If the race has different distance options, choose the best one for your training. If you have an 8 mile long run scheduled, sign up for the 10K instead of the 5K. If the longer distance’s recovery time is going to cut into your training, choose the shorter distance.
3. Strategically place races
Training races
Sign up for races as specific training races. Some possibilities include a baseline race, a midpoint check up, a tune up race a couple of weeks before your goal race, and even a post-goal race (for another shot at your goal or as a victory lap).
I placed a half marathon halfway through my training plan. This gives me time to see how my training is going and make any changes. It also allows me to practice a new pacing strategy, if I want.
Non-training races
Running your favorite 5K or 10K during your cutback week when your long run is shorter can be great timing.
In my half marathon training, I designed a cutback week around the Craft Brew Fest 5K (a race I’ve wanted to run for years). Since 3 miles is short even for a cutback week, I kept one of my midweek runs the same (8 miles).
4. Rest, don’t taper
Remember that it takes 3 weeks or so before your body sees the full effect of a workout, growing stronger and adapting. So, pay close attention to what you’re doing a month out from your goal race.
Taper (decrease mileage to prepare your body to race) only for your goal race. Rest the day or two before other races in your plan, but don’t alter large chunks of your training plan for a lower priority race. Those chunks might be prime training time for your goal.
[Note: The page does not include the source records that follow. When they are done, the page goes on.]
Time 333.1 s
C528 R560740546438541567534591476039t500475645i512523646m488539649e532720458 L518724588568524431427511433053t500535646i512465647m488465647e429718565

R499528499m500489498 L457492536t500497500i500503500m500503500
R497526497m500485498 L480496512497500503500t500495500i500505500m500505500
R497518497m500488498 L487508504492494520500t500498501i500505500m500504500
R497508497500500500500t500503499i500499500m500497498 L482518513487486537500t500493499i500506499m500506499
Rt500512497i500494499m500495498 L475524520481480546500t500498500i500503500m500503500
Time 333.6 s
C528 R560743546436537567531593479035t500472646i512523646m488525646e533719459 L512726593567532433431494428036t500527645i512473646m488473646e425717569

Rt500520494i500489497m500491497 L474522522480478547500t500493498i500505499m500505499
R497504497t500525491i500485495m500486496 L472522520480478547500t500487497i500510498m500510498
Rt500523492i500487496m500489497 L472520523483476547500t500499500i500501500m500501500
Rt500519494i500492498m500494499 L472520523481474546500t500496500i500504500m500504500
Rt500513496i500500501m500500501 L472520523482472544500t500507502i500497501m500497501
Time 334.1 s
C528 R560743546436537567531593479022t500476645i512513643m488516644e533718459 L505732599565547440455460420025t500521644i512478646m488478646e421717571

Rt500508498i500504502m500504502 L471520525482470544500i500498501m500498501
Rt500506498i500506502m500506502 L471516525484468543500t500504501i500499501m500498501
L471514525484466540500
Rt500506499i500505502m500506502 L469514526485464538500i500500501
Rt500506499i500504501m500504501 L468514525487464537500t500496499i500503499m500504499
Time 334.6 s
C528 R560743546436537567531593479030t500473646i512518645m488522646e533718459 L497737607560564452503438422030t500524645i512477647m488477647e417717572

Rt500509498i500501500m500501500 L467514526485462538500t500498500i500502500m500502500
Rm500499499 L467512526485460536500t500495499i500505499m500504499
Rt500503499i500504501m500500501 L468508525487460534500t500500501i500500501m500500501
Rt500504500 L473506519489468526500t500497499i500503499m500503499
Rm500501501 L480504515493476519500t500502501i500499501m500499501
Related: How to Taper for a Big Race
5. Calculate recovery time
A general rule is one day recovery for every mile raced. This doesn’t mean you wouldn’t run those days, but that your body is still recovering and you’re not going to get the best training out of those days.
While one mile = one day isn’t a hard rule, you can still see how too many races could really mess up a training plan. You’re not doing yourself any favors by trying to run hard or far with a recovering body.
So, remember when you sign up for races that you’re also signing up for the recovery days.
I only have 2 half marathons in my 2 month training cycle – one in the middle and one at the end. I know that half marathon races need much more recovery time than a simple long run and I don’t want to take away from my training.
Conversely, when I did a 5K training cycle last year, I ran in 6 5K races over the same 2 month period. 5Ks require less recovery time. I used them as some of my hard effort sessions and to practice pacing.
Related: My 5K PR Blog Series
For the race maniacs
If you are someone who likes to race often or use it as your training, then speak with your coach about how to get the most out of your racing season.
Plan key workouts on non-race weekends and during the week, so that you can continue to see improvement in your performance without invading your prep and recovery days.
Avoid Race Scheduling Mistakes
Racing is great, but recognize each race has two costs — the workout that you’re swapping out, and the time it takes to recover.
Balance between chipping away the foundation of your plan and fitting in every listed workout and race. Listen to your body and your mind. Overworking and overtraining leads to under performance, just as missing key training principles does.
Train smart, race hard, and recovery well!